$$(a-b)^3(a+b)^2 = c^2+2(a-b)+1$$
So it is evident that a solution to the equation $(a, b, c) = (0, 1, 0)$. The expression $c^2+1$ never divides $4$. Now let's assume that $c^2+1$ is even, then we can write it in the form $2k$ where $k$ is odd. Rewrite the equation as $$ ((a-b)(a+b))^2 = \frac{c^2+1}{a-b}+2$$ Now if $a-b$ is even then we get a contradiction as the LHS would be even but the RHS would be odd. and if $a-b$ is odd, then LHS would be odd but the RHS would be even another contradiction. Therefore $c^2+1$ is odd and $a-b$ is odd. In fact some further analysis in $mod$ $4$ would yield that $a-b$ is of the form $4k-1$.

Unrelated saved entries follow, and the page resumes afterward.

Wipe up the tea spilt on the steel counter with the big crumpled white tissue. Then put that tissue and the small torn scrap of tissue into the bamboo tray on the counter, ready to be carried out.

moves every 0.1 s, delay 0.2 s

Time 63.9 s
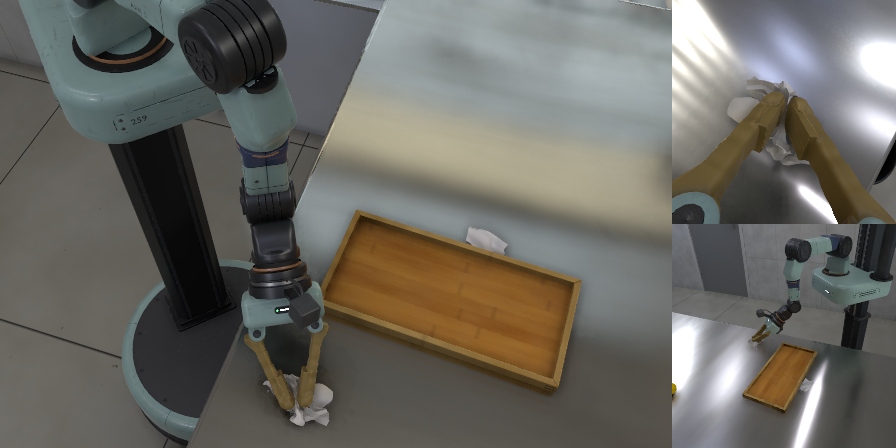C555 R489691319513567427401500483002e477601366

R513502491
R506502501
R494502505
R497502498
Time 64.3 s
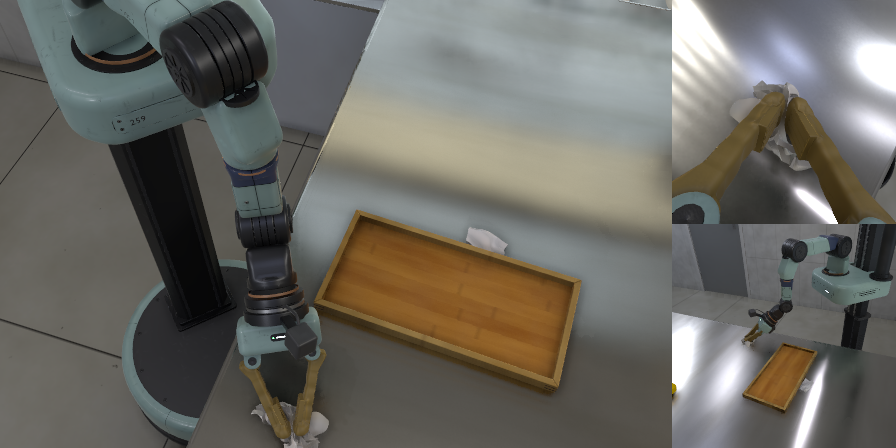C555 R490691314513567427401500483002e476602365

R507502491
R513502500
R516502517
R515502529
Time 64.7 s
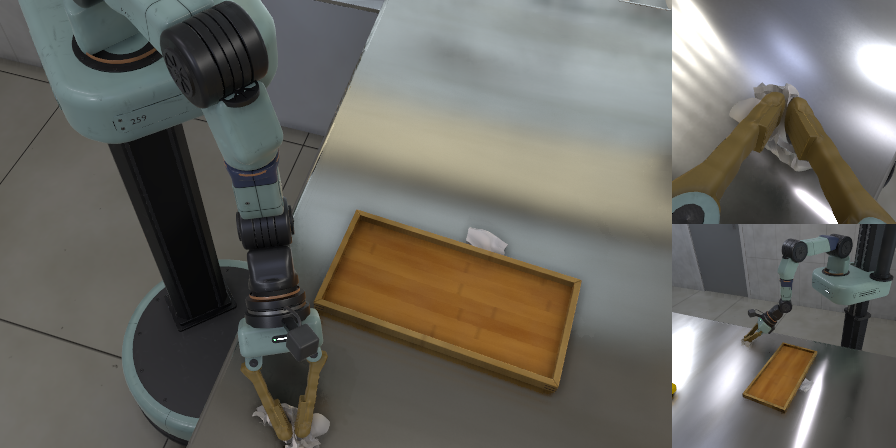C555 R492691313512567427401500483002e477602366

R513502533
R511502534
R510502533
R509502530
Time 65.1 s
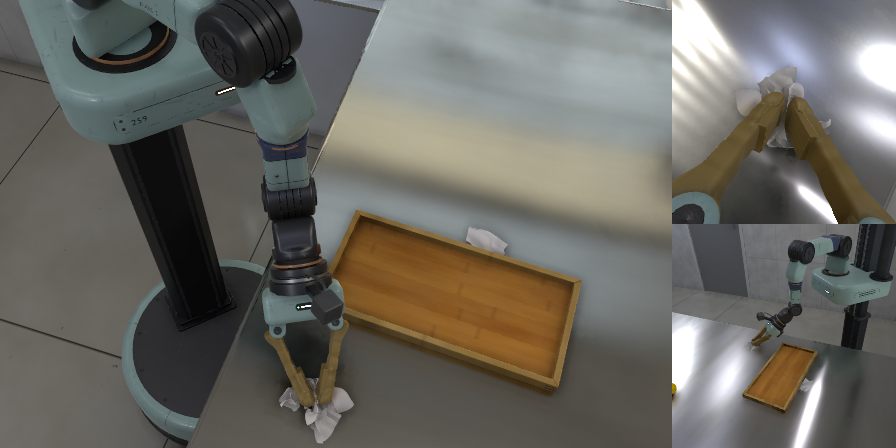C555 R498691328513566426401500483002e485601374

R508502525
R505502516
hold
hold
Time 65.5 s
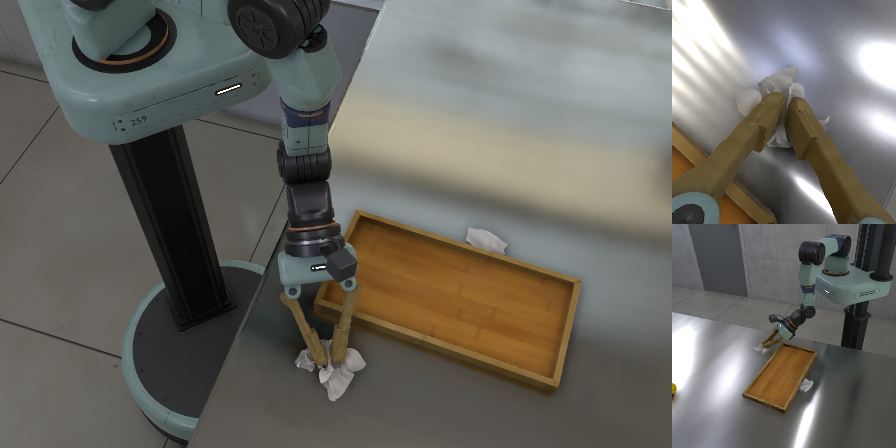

That is how far I got and right now I am stuck. Any ideas?
If $p\mid a-b$ then $c^2\equiv -1\pmod p$, so $p=2$ or $p\equiv 1\pmod 4$. You already ruled out $p=2$, hence $a-b$ is $\pm$ a (possibly empty) product of primes $\equiv 1\pmod 4$. In case of $+$ sign, this give $a-b\equiv 1\pmod4$ overall, whereas you already know $a-b\equiv -1\pmod 4$. It follows that $a-b$ is negative. Let $d=b-a>0$. Then $$1\le c^2+1=d(2-d^2(a+b)^2)$$ implies $$ d^2(a+b)^2\le 2.$$ As $a+b=0$ is impossible when $a-b$ is odd, we conclude $d=1$ and $a+b=\pm1$, so either $a=0$, $b=1$, and then $c=0$ as already found; or $a=-1$, $b=0$, and again $c=0$.